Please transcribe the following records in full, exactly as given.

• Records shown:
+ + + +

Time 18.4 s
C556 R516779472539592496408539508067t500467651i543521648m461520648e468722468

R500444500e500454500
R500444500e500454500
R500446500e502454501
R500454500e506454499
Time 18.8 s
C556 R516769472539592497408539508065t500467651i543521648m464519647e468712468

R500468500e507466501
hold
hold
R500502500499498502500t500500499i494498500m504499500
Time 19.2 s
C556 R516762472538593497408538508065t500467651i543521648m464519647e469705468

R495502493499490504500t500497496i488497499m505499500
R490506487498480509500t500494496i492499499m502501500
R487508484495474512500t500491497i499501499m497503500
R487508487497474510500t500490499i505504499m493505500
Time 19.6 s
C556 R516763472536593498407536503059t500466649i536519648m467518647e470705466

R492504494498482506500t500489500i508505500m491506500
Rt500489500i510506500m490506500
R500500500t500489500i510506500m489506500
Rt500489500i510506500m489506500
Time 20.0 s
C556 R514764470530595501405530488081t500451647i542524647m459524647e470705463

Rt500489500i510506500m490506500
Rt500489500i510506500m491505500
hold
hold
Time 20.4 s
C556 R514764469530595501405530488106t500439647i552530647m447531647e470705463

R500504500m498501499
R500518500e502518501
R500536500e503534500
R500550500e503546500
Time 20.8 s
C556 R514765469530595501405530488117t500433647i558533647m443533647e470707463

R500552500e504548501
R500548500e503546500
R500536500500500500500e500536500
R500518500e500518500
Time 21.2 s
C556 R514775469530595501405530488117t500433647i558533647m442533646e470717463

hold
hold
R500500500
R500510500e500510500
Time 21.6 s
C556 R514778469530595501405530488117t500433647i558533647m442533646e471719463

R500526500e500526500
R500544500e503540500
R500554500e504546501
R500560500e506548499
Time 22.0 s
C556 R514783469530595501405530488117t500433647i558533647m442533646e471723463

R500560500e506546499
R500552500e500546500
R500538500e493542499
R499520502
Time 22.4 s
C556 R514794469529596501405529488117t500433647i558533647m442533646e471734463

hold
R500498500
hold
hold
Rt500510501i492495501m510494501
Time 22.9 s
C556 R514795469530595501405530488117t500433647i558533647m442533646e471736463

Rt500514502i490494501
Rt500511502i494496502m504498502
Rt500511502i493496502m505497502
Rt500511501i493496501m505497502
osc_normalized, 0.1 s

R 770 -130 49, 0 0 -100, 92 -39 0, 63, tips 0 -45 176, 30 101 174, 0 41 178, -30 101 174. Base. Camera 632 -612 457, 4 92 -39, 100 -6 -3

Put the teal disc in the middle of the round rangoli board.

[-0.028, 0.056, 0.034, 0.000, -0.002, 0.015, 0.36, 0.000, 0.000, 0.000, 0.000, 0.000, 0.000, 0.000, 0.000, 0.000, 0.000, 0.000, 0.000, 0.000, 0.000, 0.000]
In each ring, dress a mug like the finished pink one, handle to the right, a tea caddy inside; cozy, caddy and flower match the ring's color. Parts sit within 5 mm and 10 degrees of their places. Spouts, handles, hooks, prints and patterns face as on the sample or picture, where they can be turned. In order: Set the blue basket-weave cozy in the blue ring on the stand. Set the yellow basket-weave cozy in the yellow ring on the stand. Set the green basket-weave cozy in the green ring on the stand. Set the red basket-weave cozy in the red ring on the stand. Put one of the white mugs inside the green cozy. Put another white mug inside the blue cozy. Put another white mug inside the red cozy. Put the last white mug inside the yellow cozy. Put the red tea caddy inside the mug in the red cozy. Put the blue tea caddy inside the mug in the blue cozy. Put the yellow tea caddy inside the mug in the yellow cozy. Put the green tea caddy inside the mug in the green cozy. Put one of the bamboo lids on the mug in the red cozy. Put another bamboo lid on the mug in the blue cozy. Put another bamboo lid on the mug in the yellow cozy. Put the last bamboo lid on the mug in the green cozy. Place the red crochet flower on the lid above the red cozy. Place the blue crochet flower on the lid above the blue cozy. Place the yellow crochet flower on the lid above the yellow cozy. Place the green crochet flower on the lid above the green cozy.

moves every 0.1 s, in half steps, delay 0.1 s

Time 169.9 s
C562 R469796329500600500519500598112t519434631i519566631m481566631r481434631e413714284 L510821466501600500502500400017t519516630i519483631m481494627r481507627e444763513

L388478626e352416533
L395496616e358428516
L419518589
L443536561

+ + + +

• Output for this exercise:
Time 18.4 s
C556 R516779472539592496408539508067t500467651i543521648m461520648e468722468

R500444500e500454500
R500444500e500454500
R500446500e502454501
R500454500e506454499
Time 18.8 s
C556 R516769472539592497408539508065t500467651i543521648m464519647e468712468

R500468500e507466501
hold
hold
R500502500499498502500t500500499i494498500m504499500
Time 19.2 s
C556 R516762472538593497408538508065t500467651i543521648m464519647e469705468

R495502493499490504500t500497496i488497499m505499500
R490506487498480509500t500494496i492499499m502501500
R487508484495474512500t500491497i499501499m497503500
R487508487497474510500t500490499i505504499m493505500
Time 19.6 s
C556 R516763472536593498407536503059t500466649i536519648m467518647e470705466

R492504494498482506500t500489500i508505500m491506500
Rt500489500i510506500m490506500
R500500500t500489500i510506500m489506500
Rt500489500i510506500m489506500
Time 20.0 s
C556 R514764470530595501405530488081t500451647i542524647m459524647e470705463

Rt500489500i510506500m490506500
Rt500489500i510506500m491505500
hold
hold
Time 20.4 s
C556 R514764469530595501405530488106t500439647i552530647m447531647e470705463

R500504500m498501499
R500518500e502518501
R500536500e503534500
R500550500e503546500
Time 20.8 s
C556 R514765469530595501405530488117t500433647i558533647m443533647e470707463

R500552500e504548501
R500548500e503546500
R500536500500500500500e500536500
R500518500e500518500
Time 21.2 s
C556 R514775469530595501405530488117t500433647i558533647m442533646e470717463

hold
hold
R500500500
R500510500e500510500
Time 21.6 s
C556 R514778469530595501405530488117t500433647i558533647m442533646e471719463

R500526500e500526500
R500544500e503540500
R500554500e504546501
R500560500e506548499
Time 22.0 s
C556 R514783469530595501405530488117t500433647i558533647m442533646e471723463

R500560500e506546499
R500552500e500546500
R500538500e493542499
R499520502
Time 22.4 s
C556 R514794469529596501405529488117t500433647i558533647m442533646e471734463

hold
R500498500
hold
hold
Rt500510501i492495501m510494501
Time 22.9 s
C556 R514795469530595501405530488117t500433647i558533647m442533646e471736463

Rt500514502i490494501
Rt500511502i494496502m504498502
Rt500511502i493496502m505497502
Rt500511501i493496501m505497502
osc_normalized, 0.1 s

R 770 -130 49, 0 0 -100, 92 -39 0, 63, tips 0 -45 176, 30 101 174, 0 41 178, -30 101 174. Base. Camera 632 -612 457, 4 92 -39, 100 -6 -3

Put the teal disc in the middle of the round rangoli board.

[-0.028, 0.056, 0.034, 0.000, -0.002, 0.015, 0.36, 0.000, 0.000, 0.000, 0.000, 0.000, 0.000, 0.000, 0.000, 0.000, 0.000, 0.000, 0.000, 0.000, 0.000, 0.000]
In each ring, dress a mug like the finished pink one, handle to the right, a tea caddy inside; cozy, caddy and flower match the ring's color. Parts sit within 5 mm and 10 degrees of their places. Spouts, handles, hooks, prints and patterns face as on the sample or picture, where they can be turned. In order: Set the blue basket-weave cozy in the blue ring on the stand. Set the yellow basket-weave cozy in the yellow ring on the stand. Set the green basket-weave cozy in the green ring on the stand. Set the red basket-weave cozy in the red ring on the stand. Put one of the white mugs inside the green cozy. Put another white mug inside the blue cozy. Put another white mug inside the red cozy. Put the last white mug inside the yellow cozy. Put the red tea caddy inside the mug in the red cozy. Put the blue tea caddy inside the mug in the blue cozy. Put the yellow tea caddy inside the mug in the yellow cozy. Put the green tea caddy inside the mug in the green cozy. Put one of the bamboo lids on the mug in the red cozy. Put another bamboo lid on the mug in the blue cozy. Put another bamboo lid on the mug in the yellow cozy. Put the last bamboo lid on the mug in the green cozy. Place the red crochet flower on the lid above the red cozy. Place the blue crochet flower on the lid above the blue cozy. Place the yellow crochet flower on the lid above the yellow cozy. Place the green crochet flower on the lid above the green cozy.

moves every 0.1 s, in half steps, delay 0.1 s

Time 169.9 s
C562 R469796329500600500519500598112t519434631i519566631m481566631r481434631e413714284 L510821466501600500502500400017t519516630i519483631m481494627r481507627e444763513

L388478626e352416533
L395496616e358428516
L419518589
L443536561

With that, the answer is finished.